«Что же вы молчите? – закричала В.О. – Борис Александрович, вам нравятся стихи?» – «Ничего не могу сказать, – ответил Садовской, снисходительно посмотрев на Бориса. – Все это не доходит до меня». Борис оторопело и дико смотрел на него. Сам того не зная, Садовской задел у него самое больное место. Он сконфуженно пробормотал что-то, потом уже громко, размахивая руками, быстро заговорил: «Да, да, я вас понимаю, может быть, если б я услыхал такие стихи несколько лет тому назад, я бы сам сказал что-нибудь в этом роде, но…» – тут он окончательно потерял дар слова и разразился потоком философем, смысл которых сводился к защите чего-то, что он хотел сделать, но, разумеется, не сумел сделать и т. д. После этого он быстро убежал.
«Ну вот, – сказала В.О., – вы его напугали».
«Все эти новейшие кривляния глубоко чужды мне», – заявил Садовской, чувствуя себя хранителем священного огня.
(Локс К.Г. Повесть об одном десятилетии: 1907–1917 гг. // Пастернак Б.Л. ПСС. Т. 11. С. 36–37)
– Боря – прекрасный музыкант, мог бы хорошо рисовать… Почему-то пишет стихи! – говорил, недоумевая, Леонид Осипович Пастернак (а я слышала это в передаче Сергея Павловича Боброва, друга молодости Бориса).
– Боря глупостями занимается! – огорченно жаловался Л.О. своему сотруднику по Училищу живописи, ваяния и зодчества, профессору В.М. Чаплину, ведшему курс отопления и вентиляции, брату моего мужа.
(Кунина Е.Ф. О встречах с Борисом Пастернаком // Пастернак Б.Л. ПСС. Т. 11. С. 111–112)
…Весной 1908 года совпали сроки нашего окончанья гимназии, и одновременно с собственной подготовкой я взялся готовить к экзаменам и старшую В-ю[42].
Большинство моих билетов содержало отделы, легкомысленно упущенные в свое время, когда их проходили в классе. Мне не хватало ночей на их прохожденье. Однако урывками, не разбирая часов и чаще всего на рассвете, я забегал к В-й для занятий предметами, всегда расходившимися с моими.

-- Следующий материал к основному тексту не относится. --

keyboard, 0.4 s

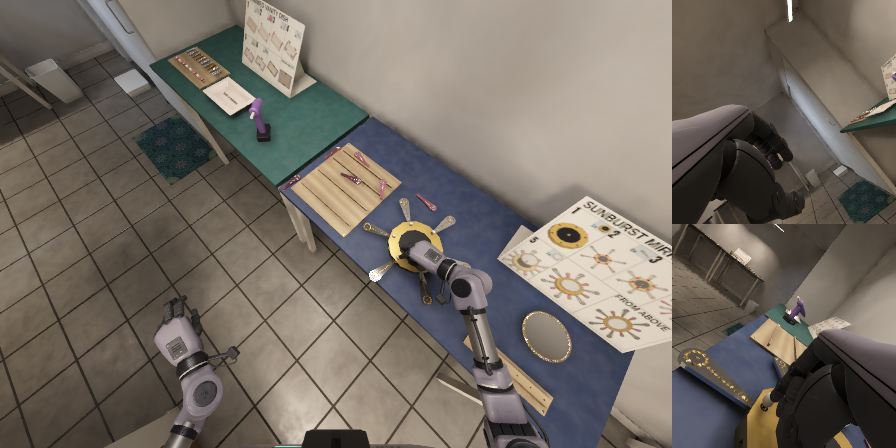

Это была красивая, милая девушка, прекрасно воспитанная и с самого младенчества избалованная старухой француженкой, не чаявшей в ней души. Последняя лучше моего понимала, что геометрия, которую я ни свет ни заря проносил со двора ее любимице, скорее Абелярова, чем Эвклидова. И, весело подчеркивая свою догадливость, она не отлучалась с наших уроков. Втайне я благодарил ее за вмешательство. В ее присутствии чувство мое могло оставаться в неприкосновенности. Я не судил его и не был ему подсуден. Мне было восемнадцать лет. По своему складу и воспитанью я все равно не мог и не осмелился бы дать ему волю.